Customer service is arguably as important as sales itself in a company when it comes to maintaining and expanding a business; here’s how analytics can help.
SQDM shares an article published by SearchCRM portal, describing the strategy and benefits achieved through customer service analytics.
Getting customers to buy is relatively easy. Getting the right customers to buy is less so – and keeping those customers after a purchase can be the hardest task of all. Customer service may, in fact, be the single largest component of customer retention. When a customer requires service, it’s because they really need it, and the company that makes that process as easy as possible is the one that will most cultivate customer loyalty. Analytical customer service metrics can facilitate this task.
Nothing instills customer loyalty as much as being treated as a person. There is an innate note of respect and authenticity that emerges during the process where customers need help and it is offered with a personal touch. Customer service analytics measurements can support such personalization.
A fundamental task in effective analytics is to integrate in-house customer information (typically from a CRM system) with external data collected through multiple channels (typically social media). From this data, unique customer traits and behaviors can be identified.
When this is accomplished, context can be created around a customer’s request or requirement: Is the customer new to the product or have they had it for a long time, is there a history of customer frustration, what makes this customer similar to others with whom the support center has dealt successfully in the past, what makes this customer similar to others with whom the support center has dealt successfully in the past, and what makes this customer different from others with whom the support center has dealt successfully in the past? All of this information can be aggregated and made available in real time for live support, creating an atmosphere of empathy during the incident resolution process.
And there’s more; by having all this analytical customer service information available on demand, it becomes possible to anticipate expectations and address them proactively rather than reactively.
Enhance your customer’s next customer experience
Predictive analytics information does more than just describe what is happening to whom; it anticipates what happens next. This can be of great value in improving your customers’ experience. It is one thing, ultimately, to look back and address problems as they arise; the main purpose of applying predictive analytics to support your operations is to study the available data to be able to predict how your customers may respond.
The first task in pursuing this is to decide what should be predicted: is the idea to reduce the number of complaints, to cross-sell additional products, or to anticipate support system failures?
After these decisions have been made, the appropriate data sources (both internal and external) must be identified, goal by goal. Next, the target audience can be segmented by demographics, purchase reactions and behaviors, and any other traces that are appropriate. This forms the set of descriptive analytical information that is needed to feed the predictive process – carefully targeted messaging becomes possible and hidden patterns can be described that create further refinement in the process.
Careful mixing and matching of internal and external data is required to achieve this resolution. Internal data can include explicit feedback provided by customers, transaction histories and unstructured data such as telephone contacts and free text questionnaires for support. After all of this is integrated into the process, an important part of the customer experience becomes available-the way the customer views the company as a whole. This aspect importantly illustrates the effectiveness of the support process.
External data can and should include any data that can be gleaned from social networks to provide reaction patterns that portend dissatisfaction, which will prompt proactive support efforts.
Armed with this analytical customer service information, a company can form strategies that reduce friction and improve every customer touch point.

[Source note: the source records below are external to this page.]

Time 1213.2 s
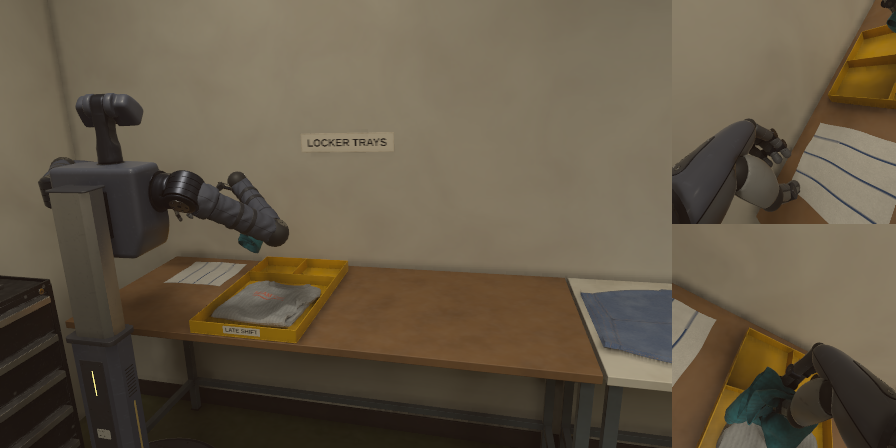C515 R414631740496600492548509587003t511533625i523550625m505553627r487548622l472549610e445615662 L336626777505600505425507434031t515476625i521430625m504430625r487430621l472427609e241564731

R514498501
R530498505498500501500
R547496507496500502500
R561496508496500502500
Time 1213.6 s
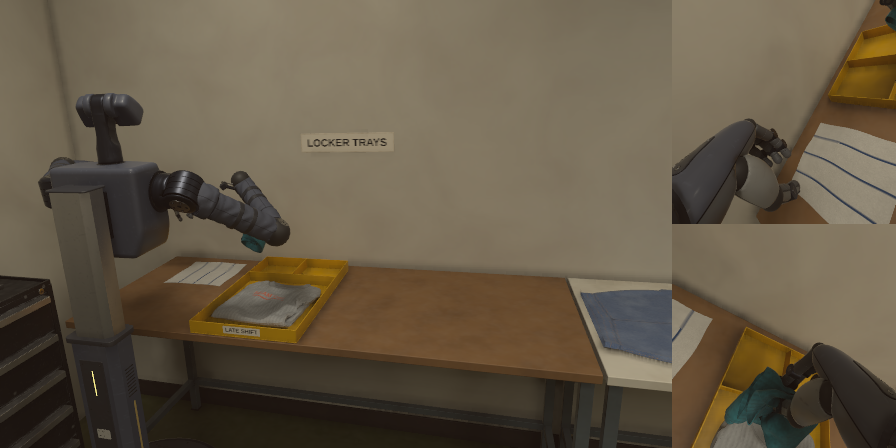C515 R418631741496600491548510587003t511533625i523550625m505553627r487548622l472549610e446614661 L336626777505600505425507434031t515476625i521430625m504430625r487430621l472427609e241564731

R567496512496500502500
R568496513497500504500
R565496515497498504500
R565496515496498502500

On how analytical information can improve field services
Most of the time, customer service takes the form of a help desk or a web page that customers access when they need something. Sometimes, customer service is something that happens in the field – for example, equipment repairs, maintenance and crisis resolution. Analytical information can also improve that kind of support.
Customer satisfaction with field service may even be more critical to retention than help desk success. To be sure, the interpersonal transaction that occurs when a field team makes an on-site visit to service a product has a profound impact on how the company is perceived. The quality of that interaction is critical and the information gained from those transactions can cumulatively affect the bottom line.
Determine metrics on the duration of visits, isolate instances of faulty scheduling and/or poor field team assignment, and provide other information that is key. Armed with this data, a fleet service management can increase rates for a first repair, have fewer follow-up deployments made with vehicles, and implement preventative tasks to execute during a repair visit.
All of this, in turn, takes cost reduction a step further-toward customer-based operational changes. These changes can increase the service responses made on a daily basis, with higher success rates, and can optimize routes based on service personnel – matching technician skills to required tasks, according to performance information available in the system that maps preferences to skills and location.
Ultimately, fleet management is improved by having all of this analytical customer service information available from a central point and provides better visibility for decision making. If, for example, service teams have a high percentage of late arrivals, those percentages can be detected and then connected to scheduling failures or individual errors – and comparative metrics can improve fleet management. Travel/arrival time estimates are improved, as well as fuel consumption and also work vs. projections are achieved with greater accuracy.
All of this translates into happier customers – who are, in turn, more loyal customers. Translated with www.DeepL.com/Translator (free version)
Read the full article, here.
For more than 11 years, SQDM -Software Quality Driven Management- has been advising countless companies with professional consulting services on IT strategies. SQDM is an official business partner of industry-leading vendors including Salesforce, Microsoft, Oracle and AuraPortal.